Mina'a Sultan Qaboos, Muscat's main trading port, is a trading hub between the Persian Gulf, the Indian subcontinent and the Far East with an annual volume of about 1.6 million tons. However, the emergence of the Jebel Ali Free Zone in neighboring Dubai, United Arab Emirates, has made that port the premier maritime trading port of the region with about 44 million tons traded in cargo annually.

Many infrastructural facilities are owned and operated by the government of Oman. Omantel is the major telecommunications organization in Oman and provides local, long-distance and international dialing facilities and operates as the country's only Internet service provider. Recent liberalization of the mobile telephone market has seen the establishment of a second provider, Ooredoo.

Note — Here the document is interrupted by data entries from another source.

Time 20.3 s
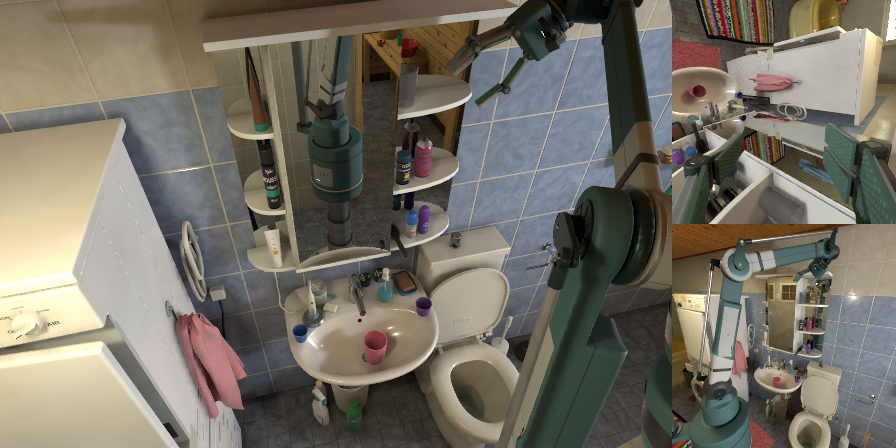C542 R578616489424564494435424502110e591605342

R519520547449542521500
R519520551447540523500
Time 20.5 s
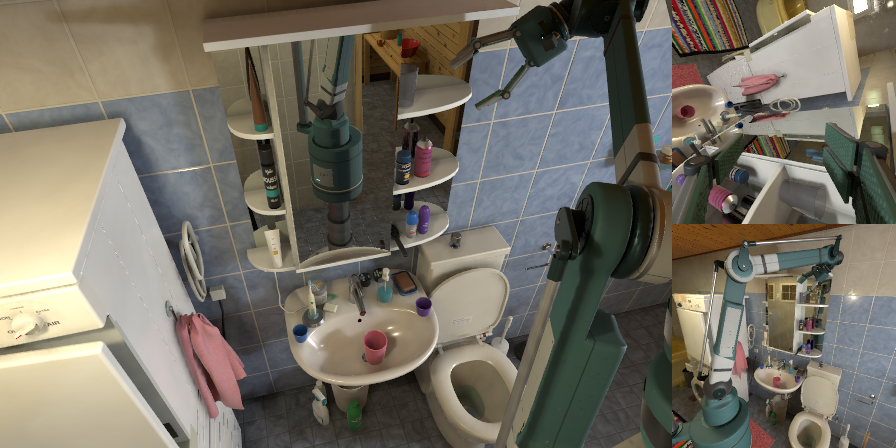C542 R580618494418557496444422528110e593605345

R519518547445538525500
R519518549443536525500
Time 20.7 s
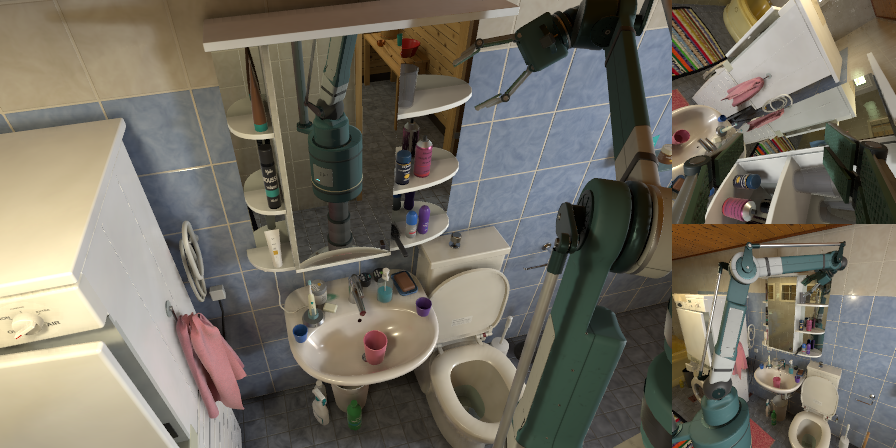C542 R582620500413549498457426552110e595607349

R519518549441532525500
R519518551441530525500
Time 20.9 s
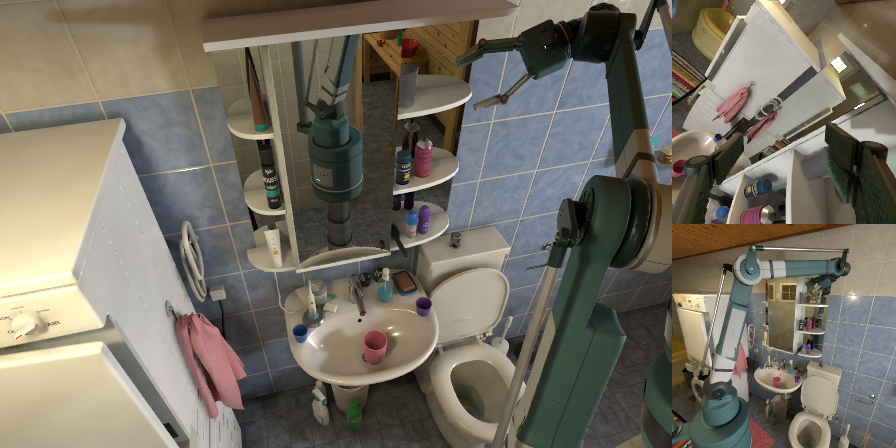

Muscat is home to multibillion-dollar conglomerate CK Industries with their headquarters located in Ruwi. Ajman based Amtek Industries also have a couple of offices around the city. The national airline Oman Air has its head office on the grounds of Muscat International Airport. The private Health Care sector of Muscat, Oman has numerous hospitals and clinics.

==Demographics==
According to the 2003 census conducted by the Oman Ministry of National Economy, the population of Muscat is over 630,000, which included 370,000 males and 260,000 females. Muscat formed the second largest governorate in the country, after Al Batinah, accounting for 27% of the total population of Oman. As of 2003, Omanis constituted 60% of the total population of Muscat, while immigrants accounted for about 40%. The population density of the city was 162.1 per km^{2}.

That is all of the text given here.